CES 2026 : vers une tech plus humaine, sobre et durable

Image d'illustration. CES 2026ADN
Au CES 2026 du 6 au 9 janvier, la tech ne cherche plus à impressionner, mais à s’ancrer dans le réel : IA régulée, longévité augmentée et design sobre traduisent une quête de sens et de confiance.
Tl;dr
- L’IA s’impose, mais priorité à l’authenticité et la régulation.
- La longévité devient une catégorie-clé, au-delà de la santé.
- Design, travail et société s’adaptent à une tech plus mature.
Une tech qui prend du recul : maturité et quête d’authenticité
Si l’on devait résumer l’ambiance qui se profile en 2026, le mot « maturité » s’imposerait sans doute. Après l’euphorie qui a entouré l’essor de l’intelligence artificielle, le secteur adopte désormais un ton plus nuancé : les outils foisonnent moins, mais se révèlent bien plus intelligents. La ruée vers l’accumulation laisse place à une sélection stratégique, et la consolidation des infrastructures devient la norme. Les entreprises se montrent désormais prudentes face à la tentation du « agent-washing », préférant miser sur des solutions robustes plutôt que sur des effets d’annonce.
L’approche B2A2C (Business-to-Agent-to-Consumer) fait son apparition : il ne suffit plus de séduire le consommateur final, il faut aussi convaincre les agents IA qui deviennent prescripteurs de choix. Ce changement n’est pas anodin et s’accompagne d’une vigilance accrue en matière de cybersécurité. Face à des attaques industrialisées par l’IA, la « gouvernance machine-first » s’installe comme un réflexe, tandis que la gestion de l’identité numérique prend une importance nouvelle, surtout avec le développement du travail nomade.
Longévité : la nouvelle frontière technologique
Au cœur du CES 2026, une catégorie s’impose enfin avec éclat : la longevity. Longtemps cantonnée à des approches fragmentées avec le bien-être, AgeTech ou médecine traditionnelle , elle affirme désormais sa transversalité. Les exposants comme Withings ne se contentent plus de gadgets ou d’accompagnements pour seniors : ils proposent des innovations couvrant prévention, performance et ralentissement du déclin. C’est toute une architecture du vivant qui se dessine.
Le marché n’a jamais été aussi structurant : biologie, neuroscience, IA, interfaces matérielles ou encore nutrition sont désormais indissociables. L’entrée remarquée de L’Oréal dans ce domaine envoie un signal clair : il ne s’agit plus seulement de santé mais d’un véritable nouveau récit consommateur où peau, métabolisme et énergie sont repensés sous l’angle technologique. La catégorie répond ainsi à un besoin d’explicitation et de lisibilité alors que la longévité devient un enjeu global.
Design, travail : des usages réinventés face à la saturation numérique
En parallèle, les pratiques évoluent vers davantage de sobriété. Dans le design visuel, deux tendances coexistent : d’un côté un hyperréalisme digitalisé influencé par l’IA ; de l’autre un retour assumé au fait main et aux textures imparfaites, collages rétro et interfaces minimalistes apaisent désormais la fatigue digitale. Même dans nos foyers connectés, on recherche l’évidence : la domotique vocale supplante peu à peu les applications alambiquées.
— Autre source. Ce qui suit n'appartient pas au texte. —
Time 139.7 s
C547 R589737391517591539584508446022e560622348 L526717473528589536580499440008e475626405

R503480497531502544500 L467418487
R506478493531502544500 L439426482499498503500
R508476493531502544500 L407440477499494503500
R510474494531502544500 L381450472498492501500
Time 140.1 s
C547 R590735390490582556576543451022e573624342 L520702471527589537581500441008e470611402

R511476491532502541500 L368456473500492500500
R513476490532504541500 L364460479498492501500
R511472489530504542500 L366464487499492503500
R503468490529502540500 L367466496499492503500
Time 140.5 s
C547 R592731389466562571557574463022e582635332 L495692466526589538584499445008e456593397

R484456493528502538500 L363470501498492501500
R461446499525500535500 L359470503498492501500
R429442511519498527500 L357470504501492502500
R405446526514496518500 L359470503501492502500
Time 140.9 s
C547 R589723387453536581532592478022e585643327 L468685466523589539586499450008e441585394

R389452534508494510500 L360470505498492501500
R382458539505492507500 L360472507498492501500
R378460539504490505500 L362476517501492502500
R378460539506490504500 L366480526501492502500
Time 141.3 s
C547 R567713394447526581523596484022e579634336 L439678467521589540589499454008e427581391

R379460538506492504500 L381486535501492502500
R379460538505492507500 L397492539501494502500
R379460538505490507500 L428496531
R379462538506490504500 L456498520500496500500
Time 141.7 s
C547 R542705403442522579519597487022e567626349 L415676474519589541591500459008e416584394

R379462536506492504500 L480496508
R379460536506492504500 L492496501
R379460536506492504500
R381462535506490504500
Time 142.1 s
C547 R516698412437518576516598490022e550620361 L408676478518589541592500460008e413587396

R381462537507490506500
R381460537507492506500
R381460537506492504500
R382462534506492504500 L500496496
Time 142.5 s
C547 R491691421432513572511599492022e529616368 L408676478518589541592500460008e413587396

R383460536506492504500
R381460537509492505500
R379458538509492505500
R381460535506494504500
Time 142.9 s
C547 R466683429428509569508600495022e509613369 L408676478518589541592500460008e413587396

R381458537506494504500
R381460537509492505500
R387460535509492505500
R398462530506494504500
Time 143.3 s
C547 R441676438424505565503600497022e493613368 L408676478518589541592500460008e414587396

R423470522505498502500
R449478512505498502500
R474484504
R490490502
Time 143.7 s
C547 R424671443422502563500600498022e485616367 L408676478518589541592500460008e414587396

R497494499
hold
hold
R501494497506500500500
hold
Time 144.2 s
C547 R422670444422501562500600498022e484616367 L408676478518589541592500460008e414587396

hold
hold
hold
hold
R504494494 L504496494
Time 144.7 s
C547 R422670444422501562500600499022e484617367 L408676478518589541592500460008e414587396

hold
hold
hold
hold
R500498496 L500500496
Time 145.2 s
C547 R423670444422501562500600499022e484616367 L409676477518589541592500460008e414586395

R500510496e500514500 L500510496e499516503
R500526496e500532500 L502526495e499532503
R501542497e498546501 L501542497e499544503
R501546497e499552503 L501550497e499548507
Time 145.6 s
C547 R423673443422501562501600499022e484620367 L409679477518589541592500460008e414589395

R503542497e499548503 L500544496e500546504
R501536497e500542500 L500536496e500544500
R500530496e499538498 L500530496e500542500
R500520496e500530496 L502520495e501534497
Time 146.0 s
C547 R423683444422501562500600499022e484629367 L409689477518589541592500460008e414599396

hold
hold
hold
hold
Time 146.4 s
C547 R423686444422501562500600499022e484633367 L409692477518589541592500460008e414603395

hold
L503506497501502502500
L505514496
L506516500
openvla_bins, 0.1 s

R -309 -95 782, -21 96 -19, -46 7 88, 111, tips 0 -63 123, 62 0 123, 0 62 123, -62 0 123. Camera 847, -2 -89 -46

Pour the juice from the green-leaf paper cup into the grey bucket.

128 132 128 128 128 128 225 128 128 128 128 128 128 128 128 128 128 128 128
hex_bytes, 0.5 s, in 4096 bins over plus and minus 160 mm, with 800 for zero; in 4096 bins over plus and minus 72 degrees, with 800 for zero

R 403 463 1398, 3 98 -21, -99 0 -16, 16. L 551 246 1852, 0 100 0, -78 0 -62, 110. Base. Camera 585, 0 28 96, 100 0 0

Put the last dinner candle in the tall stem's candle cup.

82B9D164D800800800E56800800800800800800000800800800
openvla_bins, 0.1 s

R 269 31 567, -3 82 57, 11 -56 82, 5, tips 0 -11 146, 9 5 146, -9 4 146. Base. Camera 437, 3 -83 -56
Le monde professionnel n’est pas en reste. Selon les perspectives partagées par Zoom, le travail hybride atteint son âge de raison : on privilégie les échanges humains sur site pour leur valeur ajoutée tandis que l’asynchrone, les notes vocales ou vidéos brèves relègue la réunion à ce qu’elle doit être : un temps de décision. L’automatisation invisible libère quant à elle des tâches répétitives grâce à l’IA.
Société connectée : mutations profondes et confiance numérique
Enfin, impossible d’ignorer les transformations sociales sous-jacentes. Le jeu vidéo inspire désormais nombre de comportements quotidiens ; automobile rime autant avec art qu’avec mobilité propre ; quant au rapport à soi et aux autres, il se redessine autour d’intimités hybrides avec avatars ou IA sensuelles. Un dernier point s’impose : dans cette société hypertechnologique où règnent souveraineté des données et alliances collaboratives entre marques (fin annoncée des cookies tiers), la question cruciale reste celle de la confiance numérique, autant pour les entreprises que pour les consommateurs.
Au fond, cette édition du CES traduit une volonté partagée : rendre la technologie moins envahissante mais plus structurante, bref… mieux intégrée au réel comme au vivant.